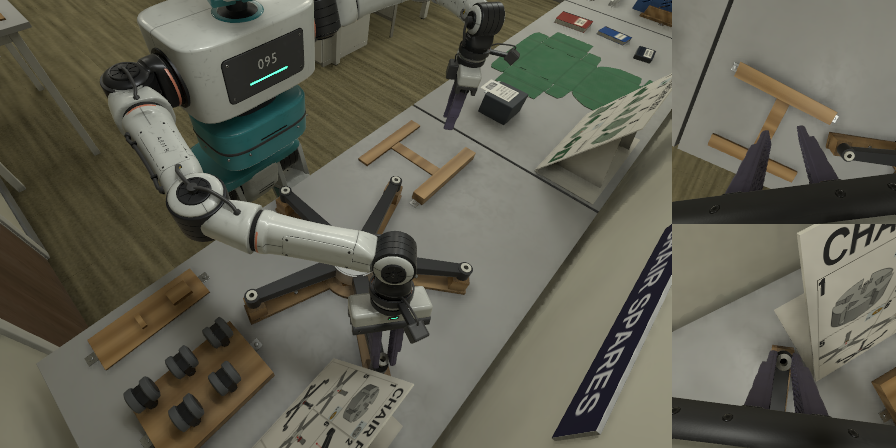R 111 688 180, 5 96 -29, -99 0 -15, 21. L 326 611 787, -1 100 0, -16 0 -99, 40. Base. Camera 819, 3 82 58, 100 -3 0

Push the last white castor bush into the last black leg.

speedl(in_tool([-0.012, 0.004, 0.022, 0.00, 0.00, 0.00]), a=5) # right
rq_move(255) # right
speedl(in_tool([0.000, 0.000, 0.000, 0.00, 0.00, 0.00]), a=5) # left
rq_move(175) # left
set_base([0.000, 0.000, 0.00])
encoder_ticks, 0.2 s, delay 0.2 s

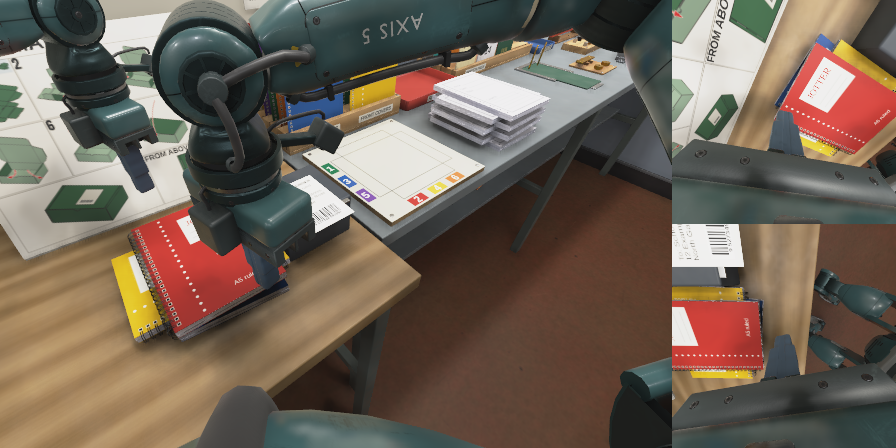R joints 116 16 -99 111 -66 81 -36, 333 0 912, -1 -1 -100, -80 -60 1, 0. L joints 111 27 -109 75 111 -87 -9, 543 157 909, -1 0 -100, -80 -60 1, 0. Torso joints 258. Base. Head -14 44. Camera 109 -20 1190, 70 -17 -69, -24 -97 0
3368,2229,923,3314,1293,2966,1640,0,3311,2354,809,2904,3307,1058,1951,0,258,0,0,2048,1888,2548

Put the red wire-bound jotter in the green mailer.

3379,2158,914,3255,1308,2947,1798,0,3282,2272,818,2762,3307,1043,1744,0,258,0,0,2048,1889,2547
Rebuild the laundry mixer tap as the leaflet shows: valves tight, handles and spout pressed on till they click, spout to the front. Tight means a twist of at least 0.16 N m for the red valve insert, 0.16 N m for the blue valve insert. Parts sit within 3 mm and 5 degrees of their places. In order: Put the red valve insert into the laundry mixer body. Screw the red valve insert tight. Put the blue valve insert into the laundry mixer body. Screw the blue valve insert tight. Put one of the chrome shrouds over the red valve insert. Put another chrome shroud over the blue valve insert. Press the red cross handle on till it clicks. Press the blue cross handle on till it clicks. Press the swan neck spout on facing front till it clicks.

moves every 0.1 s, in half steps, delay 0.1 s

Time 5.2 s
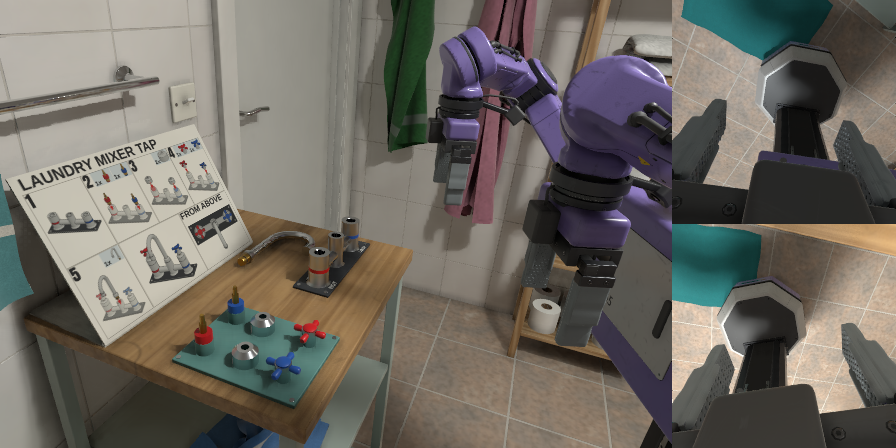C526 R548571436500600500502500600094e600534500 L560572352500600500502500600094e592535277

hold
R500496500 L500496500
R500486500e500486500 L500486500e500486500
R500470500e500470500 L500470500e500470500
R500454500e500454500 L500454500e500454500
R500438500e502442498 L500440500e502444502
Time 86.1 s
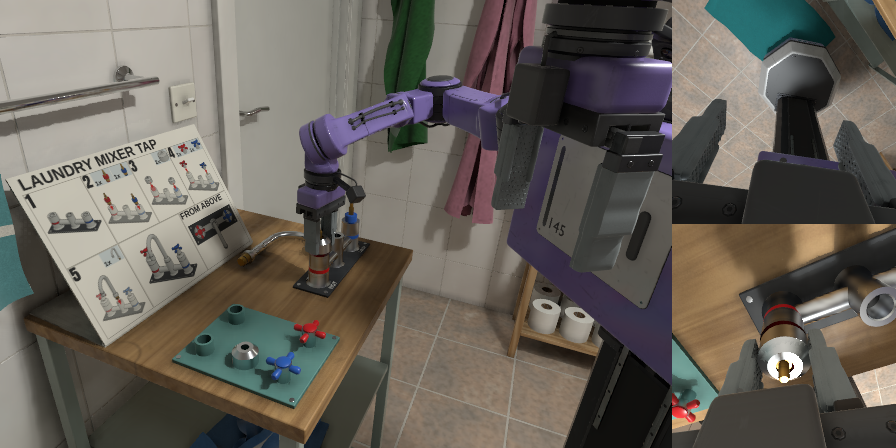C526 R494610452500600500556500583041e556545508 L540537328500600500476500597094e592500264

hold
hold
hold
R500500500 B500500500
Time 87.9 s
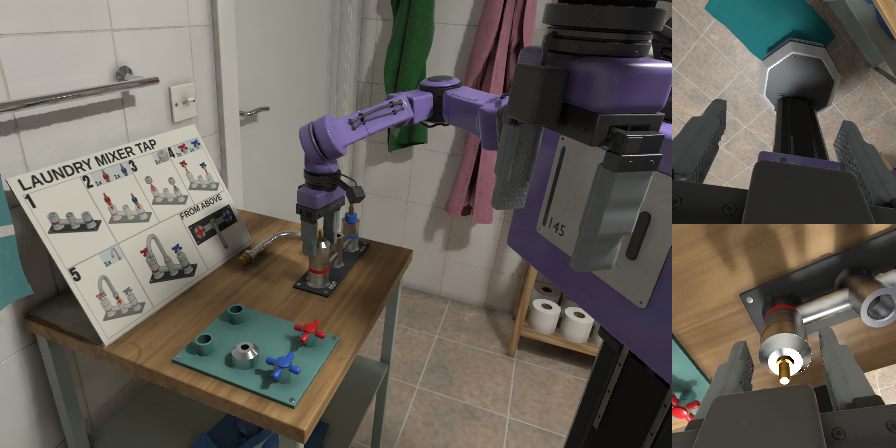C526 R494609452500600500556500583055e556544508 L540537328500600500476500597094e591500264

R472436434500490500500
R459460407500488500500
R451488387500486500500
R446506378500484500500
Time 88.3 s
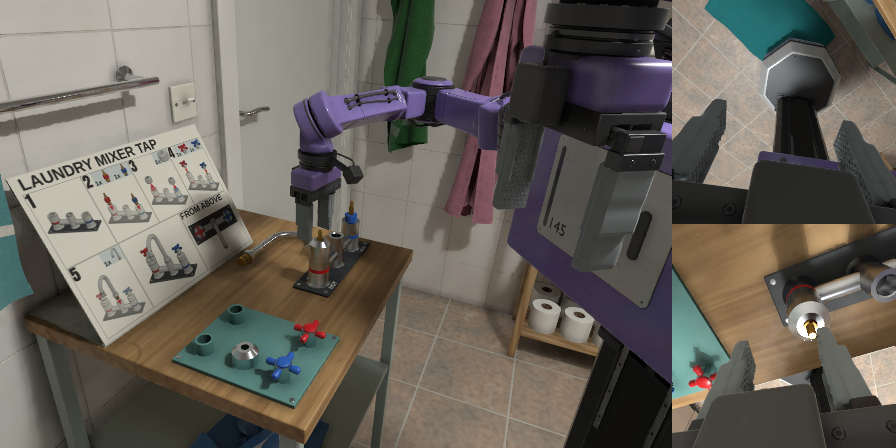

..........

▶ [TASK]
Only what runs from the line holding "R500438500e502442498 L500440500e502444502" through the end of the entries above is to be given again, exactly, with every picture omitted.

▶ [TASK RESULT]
R500438500e502442498 L500440500e502444502
Time 86.1 s
C526 R494610452500600500556500583041e556545508 L540537328500600500476500597094e592500264

hold
hold
hold
R500500500 B500500500
Time 87.9 s
C526 R494609452500600500556500583055e556544508 L540537328500600500476500597094e591500264

R472436434500490500500
R459460407500488500500
R451488387500486500500
R446506378500484500500
Time 88.3 s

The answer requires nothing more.